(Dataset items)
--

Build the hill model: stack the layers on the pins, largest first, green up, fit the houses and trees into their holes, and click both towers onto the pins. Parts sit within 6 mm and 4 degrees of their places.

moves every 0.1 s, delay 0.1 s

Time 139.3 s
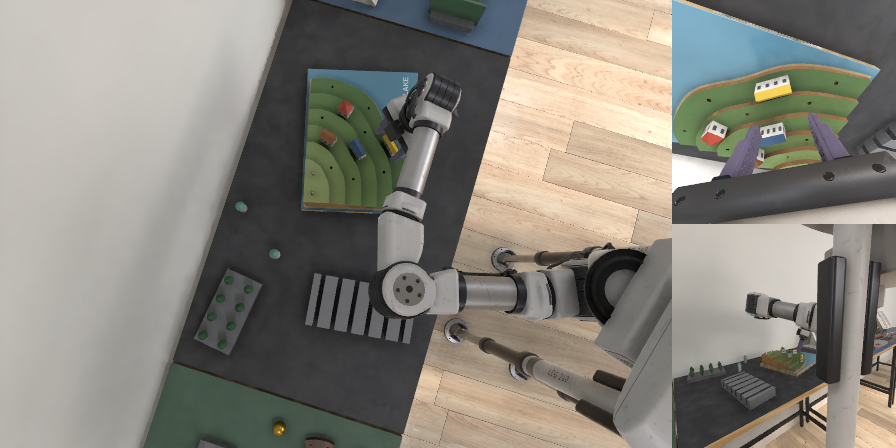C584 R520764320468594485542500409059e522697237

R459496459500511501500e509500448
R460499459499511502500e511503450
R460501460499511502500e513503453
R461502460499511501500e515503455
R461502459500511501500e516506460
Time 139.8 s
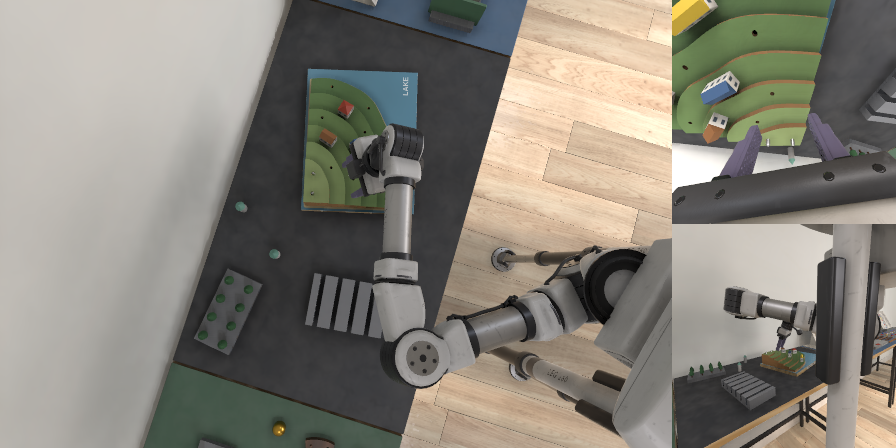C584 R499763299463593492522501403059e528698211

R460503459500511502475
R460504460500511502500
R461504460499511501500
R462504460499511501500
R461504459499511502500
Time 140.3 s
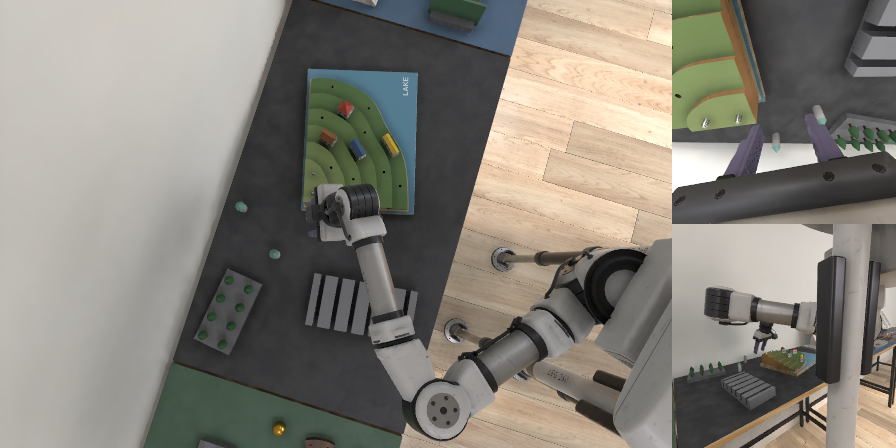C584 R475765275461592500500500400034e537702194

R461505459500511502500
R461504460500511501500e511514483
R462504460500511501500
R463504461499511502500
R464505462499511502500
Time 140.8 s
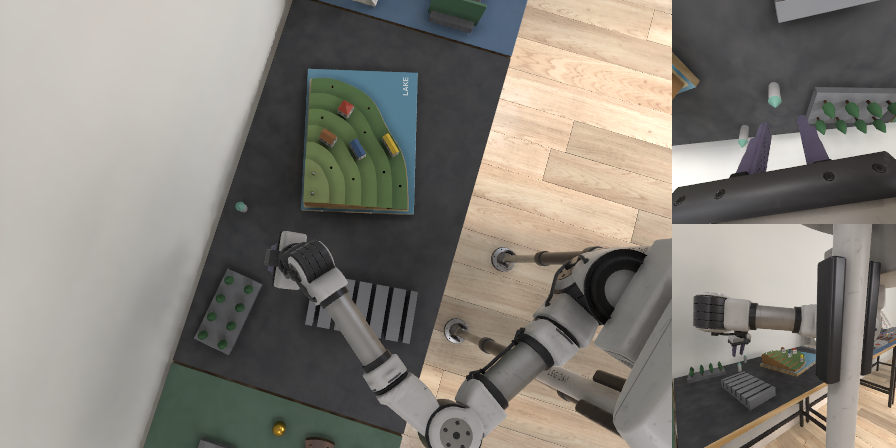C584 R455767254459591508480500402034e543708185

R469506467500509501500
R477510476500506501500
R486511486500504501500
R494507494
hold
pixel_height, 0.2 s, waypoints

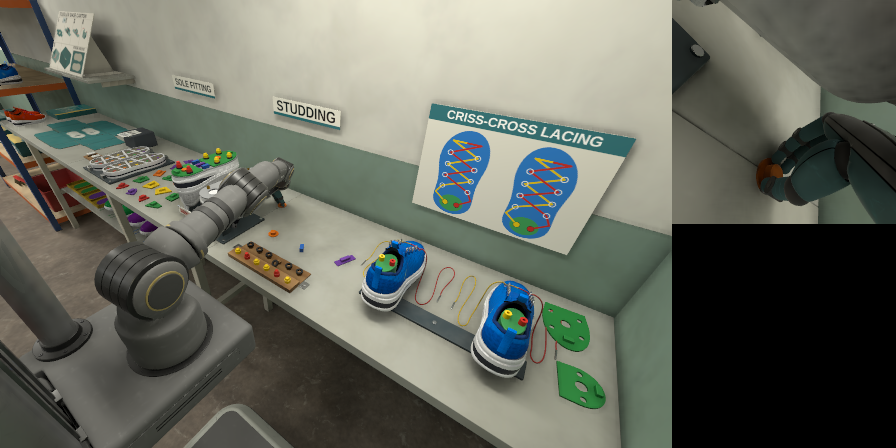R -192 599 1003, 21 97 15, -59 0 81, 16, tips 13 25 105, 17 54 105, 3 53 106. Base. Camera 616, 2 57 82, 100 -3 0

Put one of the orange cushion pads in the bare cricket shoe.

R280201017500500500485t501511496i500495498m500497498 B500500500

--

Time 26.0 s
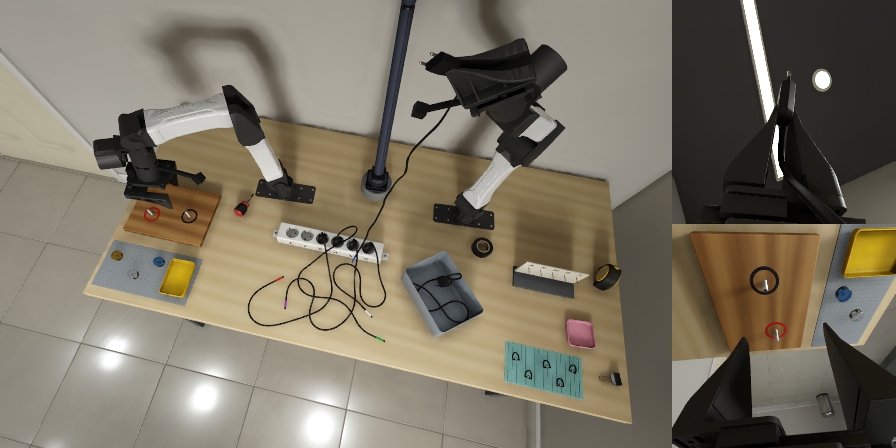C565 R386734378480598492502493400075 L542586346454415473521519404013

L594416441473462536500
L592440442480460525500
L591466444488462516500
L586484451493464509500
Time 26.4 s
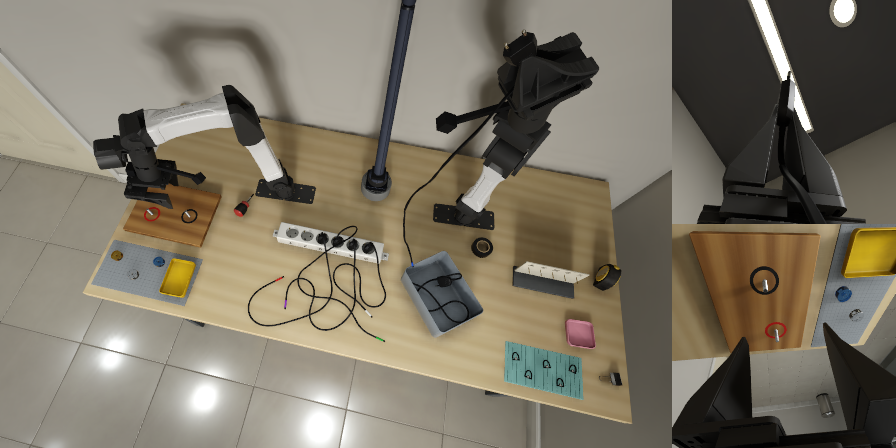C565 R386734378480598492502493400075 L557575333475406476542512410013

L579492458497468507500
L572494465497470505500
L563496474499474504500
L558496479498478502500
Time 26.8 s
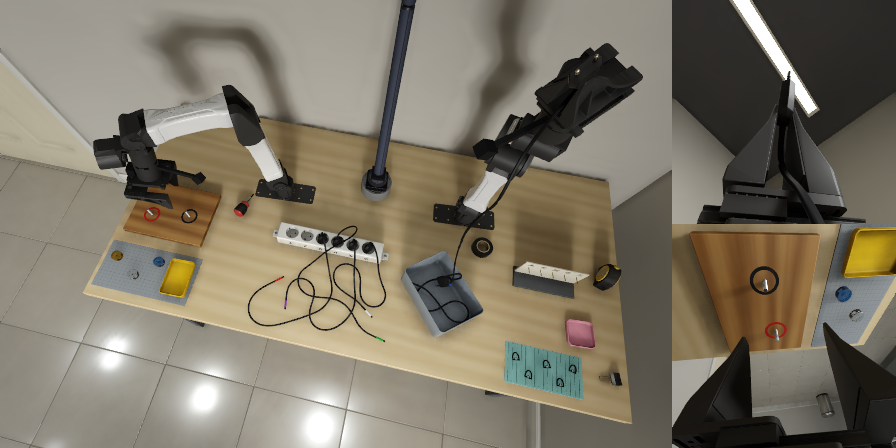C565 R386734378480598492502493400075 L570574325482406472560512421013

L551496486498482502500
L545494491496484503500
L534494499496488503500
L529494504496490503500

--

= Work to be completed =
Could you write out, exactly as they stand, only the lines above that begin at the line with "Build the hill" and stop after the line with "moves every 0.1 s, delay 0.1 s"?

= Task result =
Build the hill model: stack the layers on the pins, largest first, green up, fit the houses and trees into their holes, and click both towers onto the pins. Parts sit within 6 mm and 4 degrees of their places.

moves every 0.1 s, delay 0.1 s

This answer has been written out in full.